Awed by his strange words, yet understanding them not, she gazed at him in silence, and, moved by a sudden impulse, he laid his hand tenderly on her head.
"May the God of love and peace bring you at last to His kingdom," he murmured, and was gone.
Perhaps, had he known that this quiet girl was destined to be one of the great women of the world, at whose slightest word, millions, even hundreds of millions, of loyal subjects would bow the knee, he would have spoken longer with her, but this he never knew.
It was not until they had eaten with all the zest that hunger gives of the provisions left them by the stranger, that the girl raised her eyes to the calm blue heavens above her, now dotted with countless glowing stars, and said, abruptly:
"Father, the stranger told me, in the temple, about one true God, who is alive, and who lives up there. What did he mean? I never heard before of Him, and I have worshipped many gods."

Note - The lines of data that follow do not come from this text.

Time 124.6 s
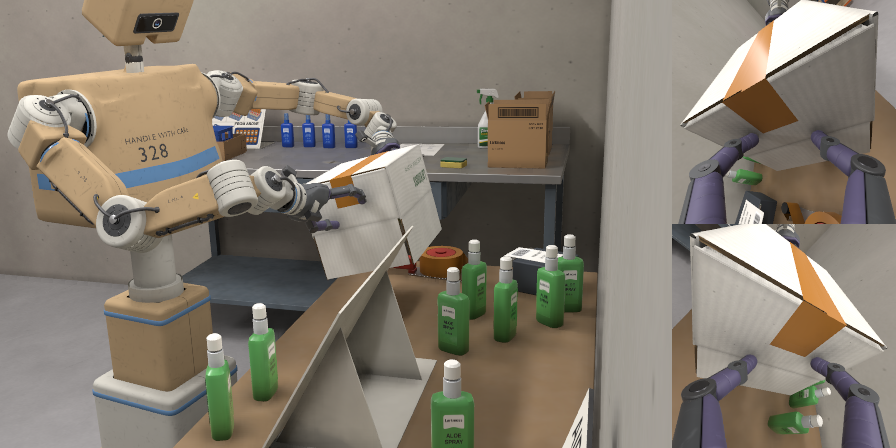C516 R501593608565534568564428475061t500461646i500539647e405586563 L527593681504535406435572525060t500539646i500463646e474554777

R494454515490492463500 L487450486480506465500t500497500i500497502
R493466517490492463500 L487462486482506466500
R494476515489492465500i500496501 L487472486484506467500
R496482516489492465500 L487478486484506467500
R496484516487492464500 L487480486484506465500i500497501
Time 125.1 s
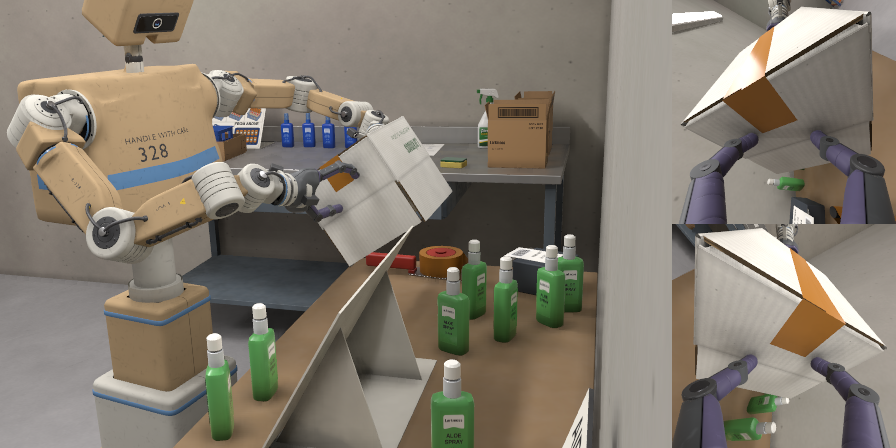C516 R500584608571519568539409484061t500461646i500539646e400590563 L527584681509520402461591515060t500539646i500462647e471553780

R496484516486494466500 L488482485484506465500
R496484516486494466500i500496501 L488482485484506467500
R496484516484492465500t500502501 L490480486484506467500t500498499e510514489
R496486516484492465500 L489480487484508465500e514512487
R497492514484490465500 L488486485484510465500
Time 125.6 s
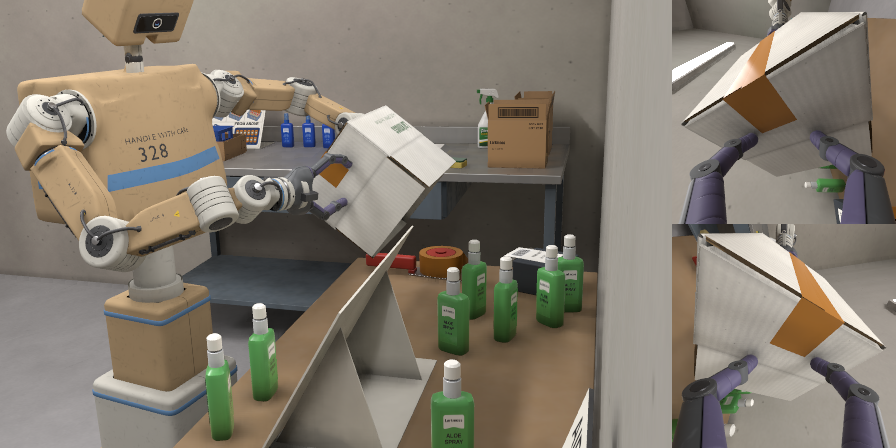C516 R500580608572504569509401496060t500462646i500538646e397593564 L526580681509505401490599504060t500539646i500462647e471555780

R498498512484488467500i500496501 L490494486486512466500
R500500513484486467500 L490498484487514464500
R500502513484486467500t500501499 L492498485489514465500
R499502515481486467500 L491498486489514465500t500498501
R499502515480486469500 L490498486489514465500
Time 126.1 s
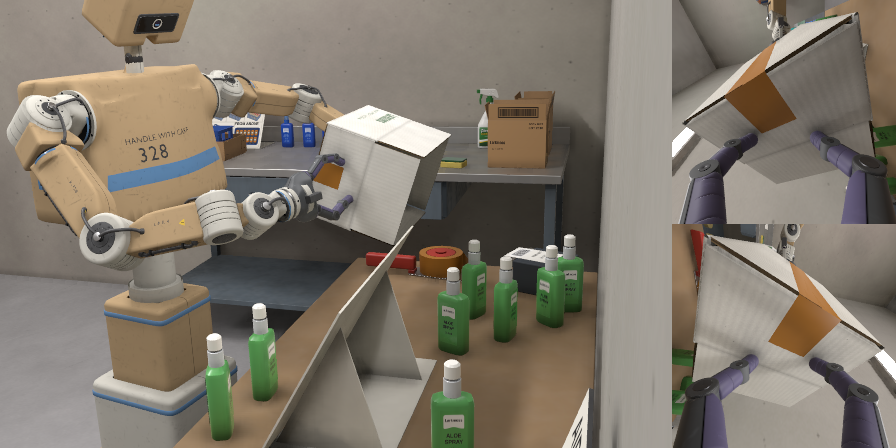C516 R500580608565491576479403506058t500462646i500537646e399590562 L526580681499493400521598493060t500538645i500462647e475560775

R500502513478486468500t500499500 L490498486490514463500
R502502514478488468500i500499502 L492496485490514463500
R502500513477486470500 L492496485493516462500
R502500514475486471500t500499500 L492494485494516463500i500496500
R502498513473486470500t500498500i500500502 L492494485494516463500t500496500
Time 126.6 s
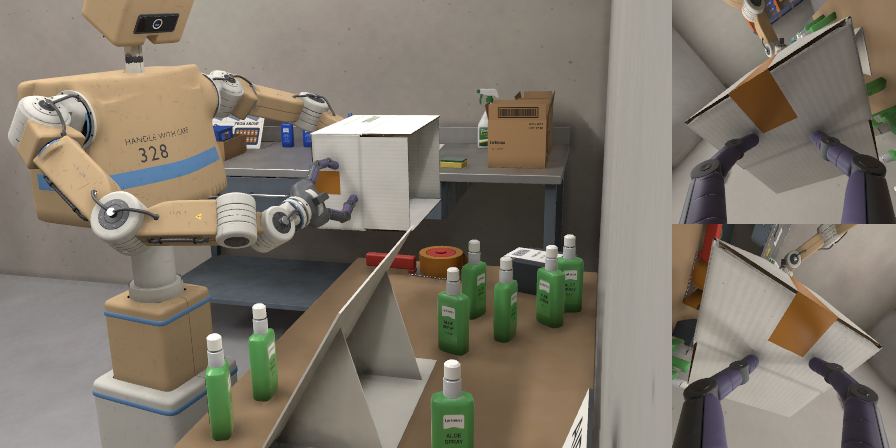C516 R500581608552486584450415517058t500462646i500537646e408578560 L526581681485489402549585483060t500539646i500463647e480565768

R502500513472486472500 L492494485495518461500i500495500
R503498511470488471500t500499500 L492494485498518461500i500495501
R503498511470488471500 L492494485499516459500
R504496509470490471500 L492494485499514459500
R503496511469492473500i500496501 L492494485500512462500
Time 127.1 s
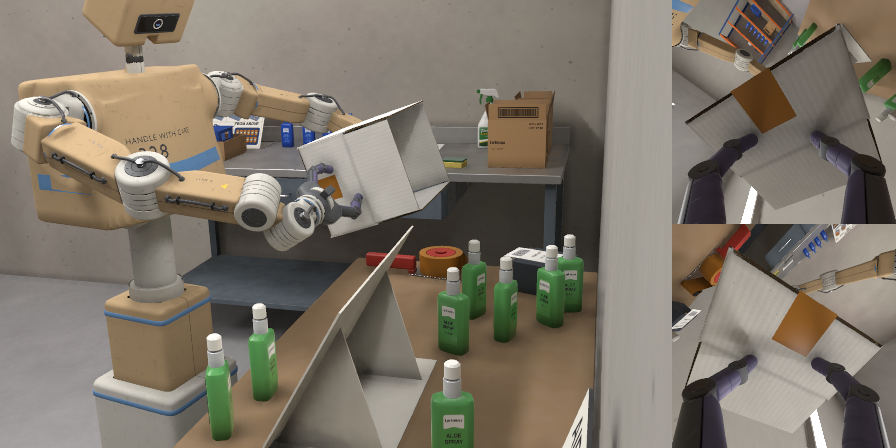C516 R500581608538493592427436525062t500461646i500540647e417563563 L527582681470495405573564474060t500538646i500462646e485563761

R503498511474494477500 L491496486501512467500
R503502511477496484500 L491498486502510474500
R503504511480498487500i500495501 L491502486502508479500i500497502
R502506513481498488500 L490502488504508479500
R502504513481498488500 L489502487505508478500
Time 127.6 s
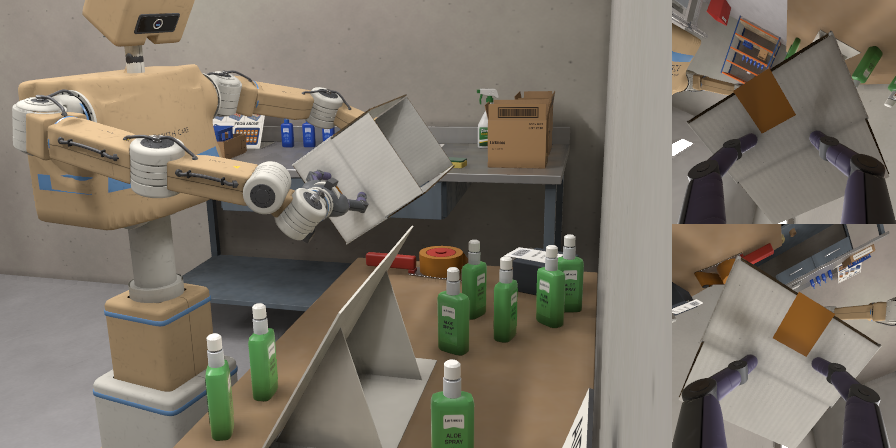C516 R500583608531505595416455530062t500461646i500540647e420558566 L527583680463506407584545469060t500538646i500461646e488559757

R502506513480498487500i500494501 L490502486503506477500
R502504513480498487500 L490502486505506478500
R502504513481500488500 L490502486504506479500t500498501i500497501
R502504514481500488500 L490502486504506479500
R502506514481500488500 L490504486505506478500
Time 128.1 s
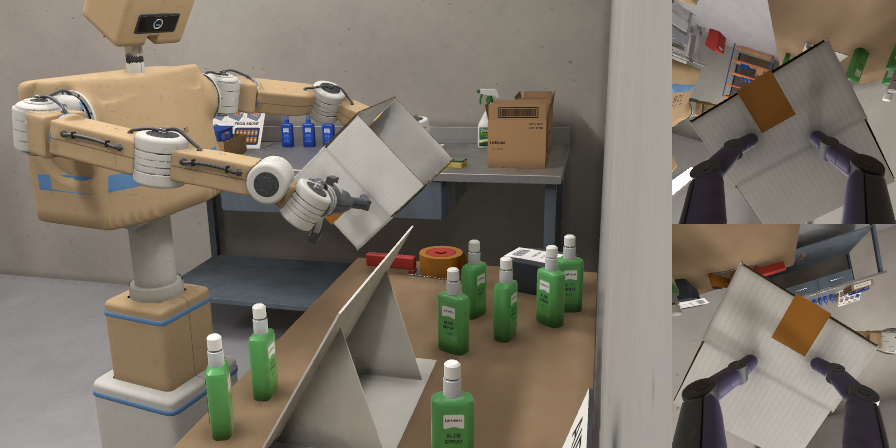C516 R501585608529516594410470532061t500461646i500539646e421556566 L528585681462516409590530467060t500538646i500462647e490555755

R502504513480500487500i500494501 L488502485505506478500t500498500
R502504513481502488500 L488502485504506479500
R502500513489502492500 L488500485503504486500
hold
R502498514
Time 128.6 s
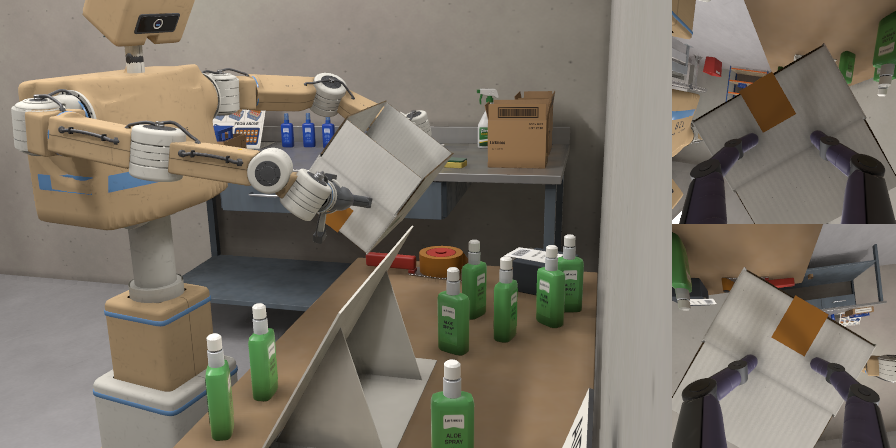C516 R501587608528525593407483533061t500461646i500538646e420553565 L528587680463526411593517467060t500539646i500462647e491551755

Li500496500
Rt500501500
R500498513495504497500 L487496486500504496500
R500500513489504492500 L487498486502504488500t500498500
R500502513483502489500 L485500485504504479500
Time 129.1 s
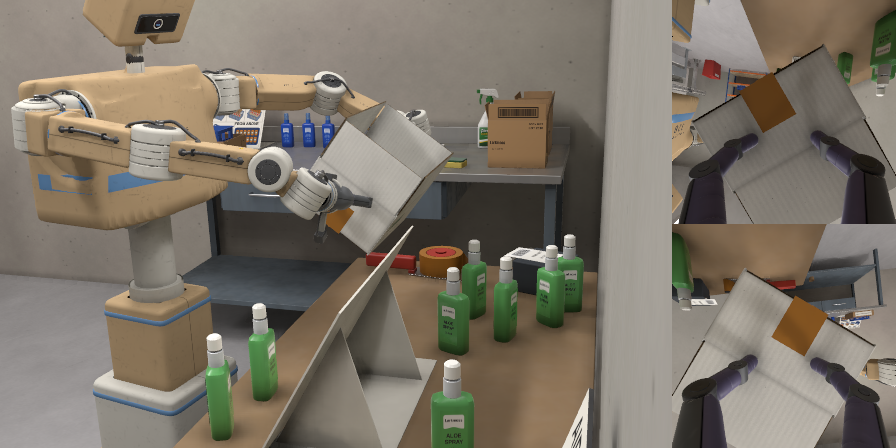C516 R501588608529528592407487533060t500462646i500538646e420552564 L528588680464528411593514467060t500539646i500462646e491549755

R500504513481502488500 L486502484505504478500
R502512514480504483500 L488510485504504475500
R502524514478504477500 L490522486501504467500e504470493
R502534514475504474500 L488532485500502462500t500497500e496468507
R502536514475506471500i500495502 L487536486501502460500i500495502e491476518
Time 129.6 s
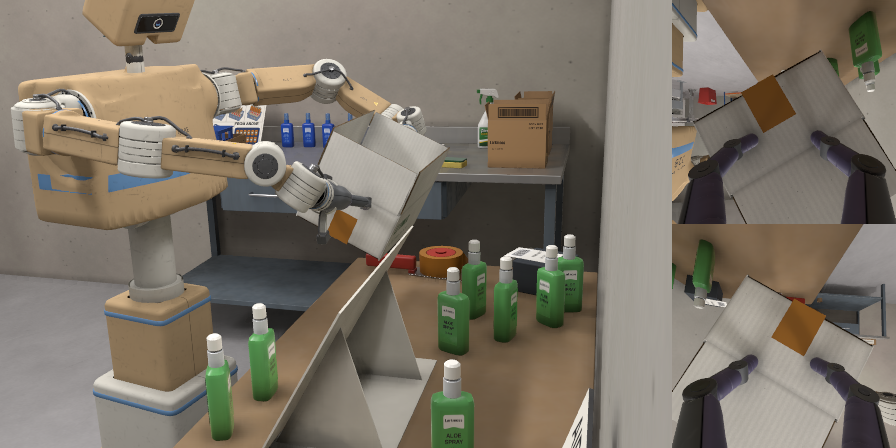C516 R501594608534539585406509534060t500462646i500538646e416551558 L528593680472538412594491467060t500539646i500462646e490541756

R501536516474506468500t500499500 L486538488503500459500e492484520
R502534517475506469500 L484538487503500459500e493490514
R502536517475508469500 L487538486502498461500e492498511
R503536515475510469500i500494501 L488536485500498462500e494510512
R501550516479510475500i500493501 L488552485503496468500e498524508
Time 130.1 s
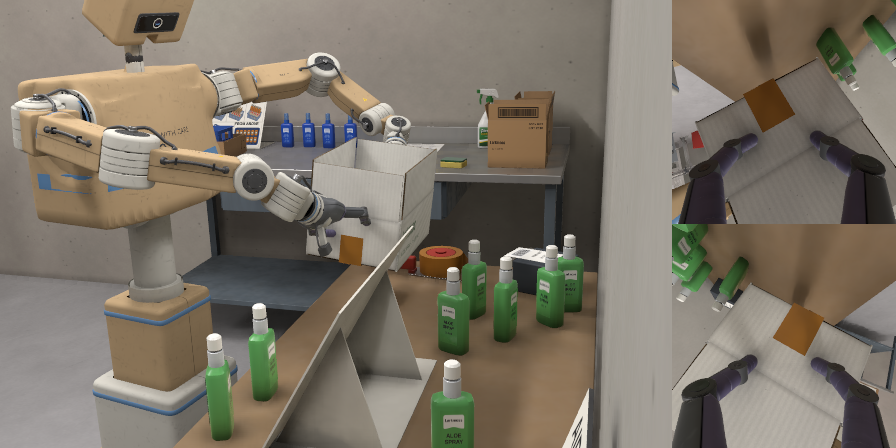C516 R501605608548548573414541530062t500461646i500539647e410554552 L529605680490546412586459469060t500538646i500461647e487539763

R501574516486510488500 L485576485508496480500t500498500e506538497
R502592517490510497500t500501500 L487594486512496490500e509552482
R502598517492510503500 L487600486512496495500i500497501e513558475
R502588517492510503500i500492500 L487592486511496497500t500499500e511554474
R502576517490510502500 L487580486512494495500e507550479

Niu Tsang nodded quickly at this confirmation of his suspicions.
"It is as I thought," he said. "Although that traveller wore the honorable costume of our country, and spoke to us in our own tongue, yet methinks he was not one of us, but a barbarian from beyond the sea."
The girl shuddered.
"And he talked to me!" she cried in horror. "I never dreamed that he was a foreign devil."
"Be he what he may, he was most kind to us," her father reminded her, "for his food was not polluted."